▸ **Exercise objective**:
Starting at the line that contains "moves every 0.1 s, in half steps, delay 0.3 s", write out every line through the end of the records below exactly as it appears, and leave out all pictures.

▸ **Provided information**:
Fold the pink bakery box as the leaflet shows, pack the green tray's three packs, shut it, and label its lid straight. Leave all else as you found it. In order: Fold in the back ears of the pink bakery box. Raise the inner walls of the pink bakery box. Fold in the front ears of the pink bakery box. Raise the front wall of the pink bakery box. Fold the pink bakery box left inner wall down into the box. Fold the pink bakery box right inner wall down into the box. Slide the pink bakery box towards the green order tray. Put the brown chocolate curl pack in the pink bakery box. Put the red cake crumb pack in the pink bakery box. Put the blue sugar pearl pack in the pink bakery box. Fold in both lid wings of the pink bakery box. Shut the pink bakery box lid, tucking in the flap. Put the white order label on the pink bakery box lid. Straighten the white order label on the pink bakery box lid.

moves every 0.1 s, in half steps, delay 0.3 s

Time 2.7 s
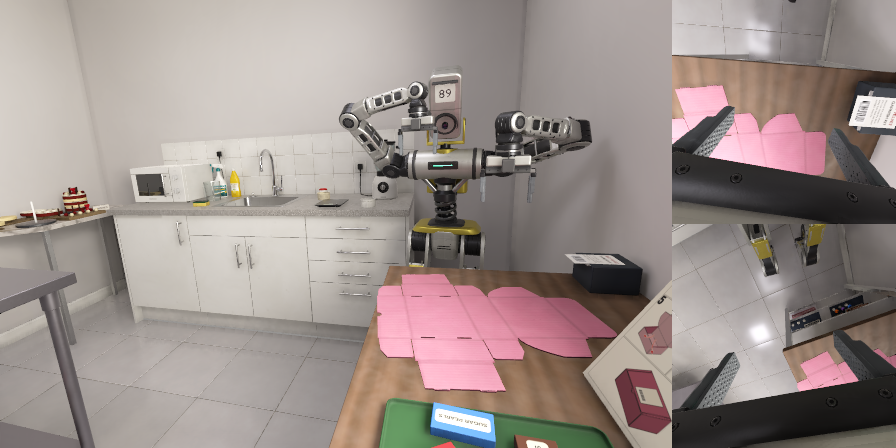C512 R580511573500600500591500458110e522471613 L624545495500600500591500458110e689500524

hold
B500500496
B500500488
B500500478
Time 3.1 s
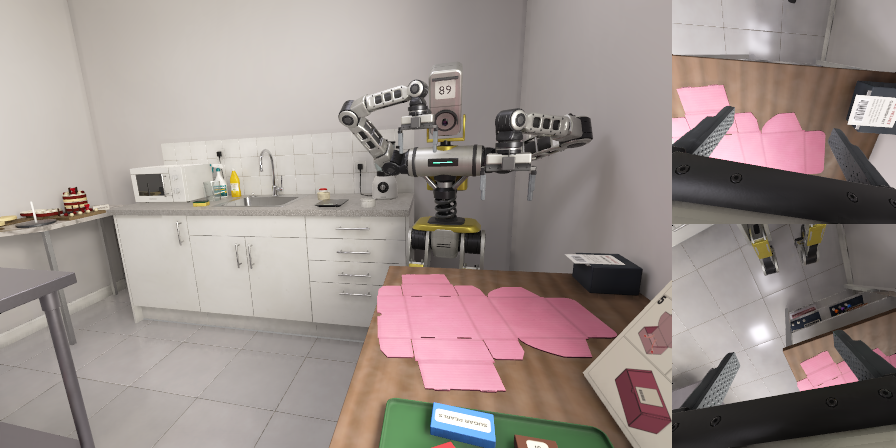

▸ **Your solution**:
moves every 0.1 s, in half steps, delay 0.3 s

Time 2.7 s
C512 R580511573500600500591500458110e522471613 L624545495500600500591500458110e689500524

hold
B500500496
B500500488
B500500478
Time 3.1 s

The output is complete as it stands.